This rule-based approach offers a significant advantage over learned classifiers: it produces decisions that can be audited, explained, and updated. When AgentWatcher flags an injection, it can indicate which rule was triggered and which context segment triggered it — giving human operators a transparent trace of the detection reasoning. This is essential for deployment in high-stakes contexts where security decisions must be accountable.

The rules themselves are designed to be general rather than brittle pattern matches. Rather than flagging specific phrases, they encode the structural intent of injection attacks — making the system more robust to the lexical variation that adversaries use to evade surface-level filters.

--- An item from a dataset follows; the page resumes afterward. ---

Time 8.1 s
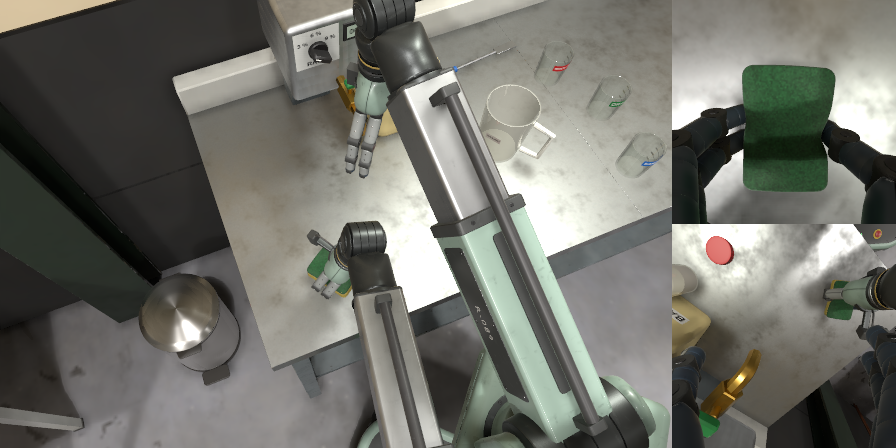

Evaluation on Tool-Use and Long-Context Benchmarks

AgentWatcher is evaluated on tool-use agent benchmarks and long-context datasets, testing both detection accuracy and utility preservation. The results demonstrate strong performance on both dimensions: the system successfully detects injections across diverse attack strategies while maintaining agent utility on non-adversarial inputs — a false-positive rate that is low enough for practical deployment.

The long-context evaluation is particularly significant. Existing detection approaches degrade as context length increases, because they must process proportionally more irrelevant content. AgentWatcher’s attribution-first design largely decouples detection performance from raw context length, since only the causally influential subset is evaluated against the rule set.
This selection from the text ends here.